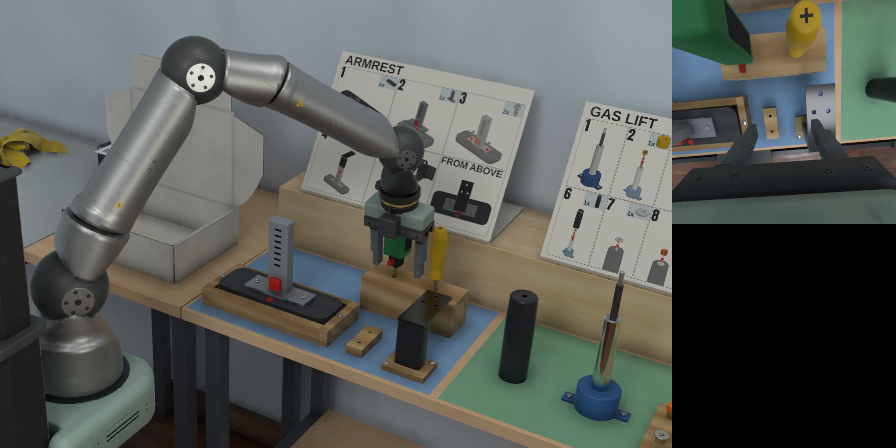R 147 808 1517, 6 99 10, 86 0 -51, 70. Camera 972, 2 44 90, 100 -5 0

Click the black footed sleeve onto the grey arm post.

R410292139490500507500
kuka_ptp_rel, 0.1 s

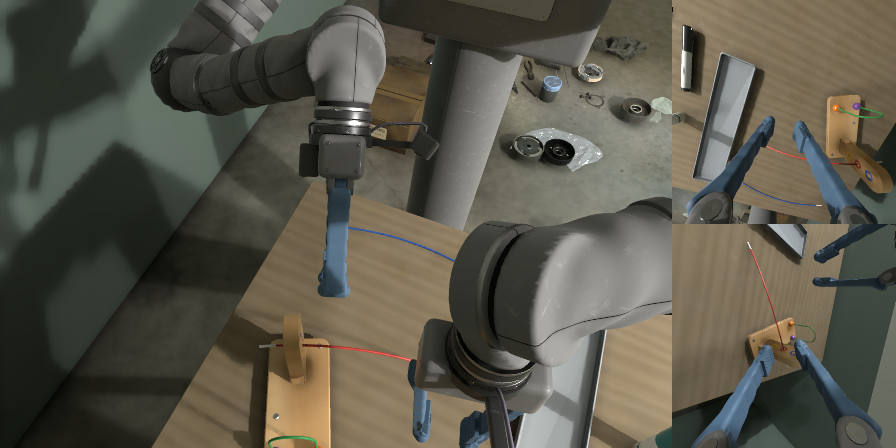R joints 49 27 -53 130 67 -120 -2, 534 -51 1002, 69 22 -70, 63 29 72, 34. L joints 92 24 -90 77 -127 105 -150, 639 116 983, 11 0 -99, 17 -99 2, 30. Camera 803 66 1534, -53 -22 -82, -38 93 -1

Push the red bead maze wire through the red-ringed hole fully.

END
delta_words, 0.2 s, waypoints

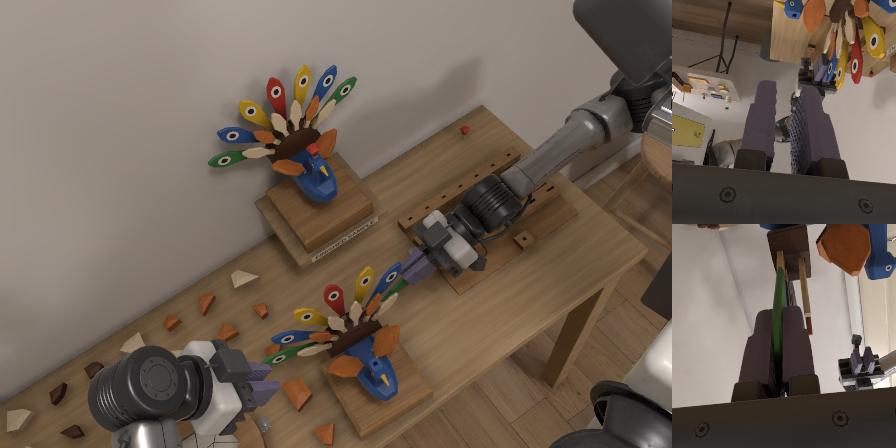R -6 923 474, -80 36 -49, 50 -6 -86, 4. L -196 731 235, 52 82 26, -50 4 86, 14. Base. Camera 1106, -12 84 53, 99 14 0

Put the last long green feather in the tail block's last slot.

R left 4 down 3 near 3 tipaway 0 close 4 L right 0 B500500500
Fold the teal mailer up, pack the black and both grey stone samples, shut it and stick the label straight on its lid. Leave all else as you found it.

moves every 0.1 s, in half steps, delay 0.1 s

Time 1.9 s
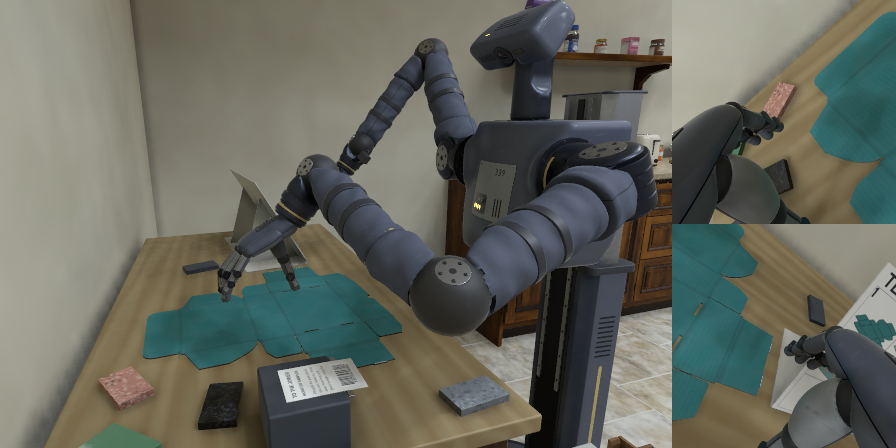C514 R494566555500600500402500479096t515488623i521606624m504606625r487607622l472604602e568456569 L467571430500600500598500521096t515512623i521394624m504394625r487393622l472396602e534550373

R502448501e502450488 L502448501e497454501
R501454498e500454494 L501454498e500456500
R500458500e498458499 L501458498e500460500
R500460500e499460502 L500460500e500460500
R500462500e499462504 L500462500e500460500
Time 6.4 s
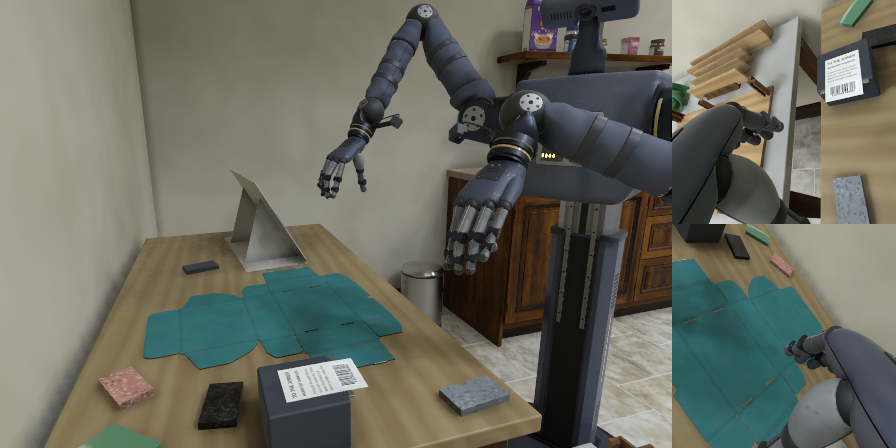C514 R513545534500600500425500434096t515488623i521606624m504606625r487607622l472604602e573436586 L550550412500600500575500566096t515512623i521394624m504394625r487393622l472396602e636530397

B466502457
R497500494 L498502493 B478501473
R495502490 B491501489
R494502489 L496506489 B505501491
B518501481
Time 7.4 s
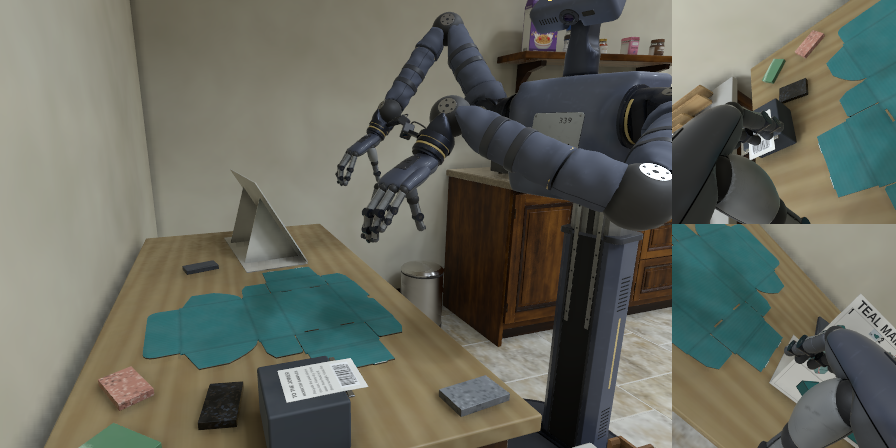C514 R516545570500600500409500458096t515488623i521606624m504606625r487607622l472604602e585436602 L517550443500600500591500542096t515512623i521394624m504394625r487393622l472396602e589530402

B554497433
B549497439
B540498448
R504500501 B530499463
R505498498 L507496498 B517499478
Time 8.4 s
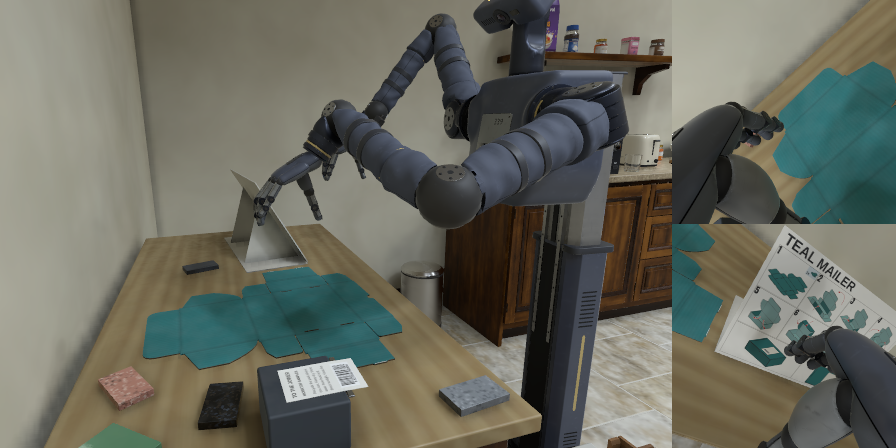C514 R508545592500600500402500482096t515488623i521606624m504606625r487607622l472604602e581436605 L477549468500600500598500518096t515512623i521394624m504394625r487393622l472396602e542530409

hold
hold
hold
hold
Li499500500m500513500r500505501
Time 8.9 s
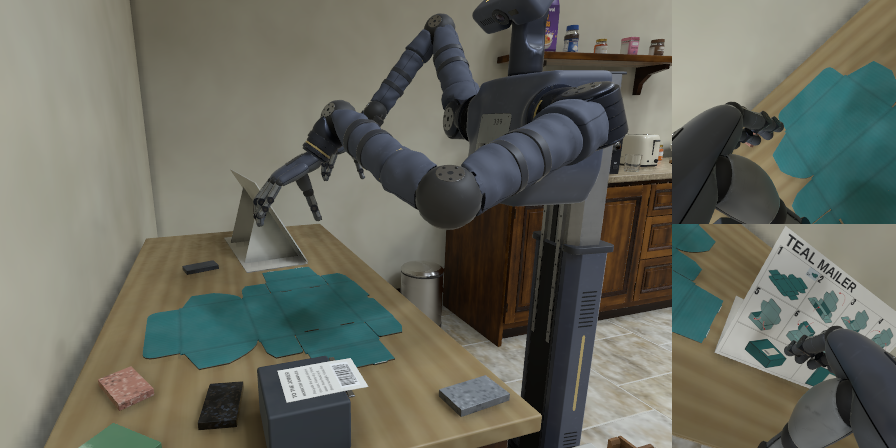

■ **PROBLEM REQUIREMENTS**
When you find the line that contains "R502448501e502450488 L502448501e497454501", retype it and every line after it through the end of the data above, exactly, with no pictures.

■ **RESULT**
R502448501e502450488 L502448501e497454501
R501454498e500454494 L501454498e500456500
R500458500e498458499 L501458498e500460500
R500460500e499460502 L500460500e500460500
R500462500e499462504 L500462500e500460500
Time 6.4 s
C514 R513545534500600500425500434096t515488623i521606624m504606625r487607622l472604602e573436586 L550550412500600500575500566096t515512623i521394624m504394625r487393622l472396602e636530397

B466502457
R497500494 L498502493 B478501473
R495502490 B491501489
R494502489 L496506489 B505501491
B518501481
Time 7.4 s
C514 R516545570500600500409500458096t515488623i521606624m504606625r487607622l472604602e585436602 L517550443500600500591500542096t515512623i521394624m504394625r487393622l472396602e589530402

B554497433
B549497439
B540498448
R504500501 B530499463
R505498498 L507496498 B517499478
Time 8.4 s
C514 R508545592500600500402500482096t515488623i521606624m504606625r487607622l472604602e581436605 L477549468500600500598500518096t515512623i521394624m504394625r487393622l472396602e542530409

hold
hold
hold
hold
Li499500500m500513500r500505501
Time 8.9 s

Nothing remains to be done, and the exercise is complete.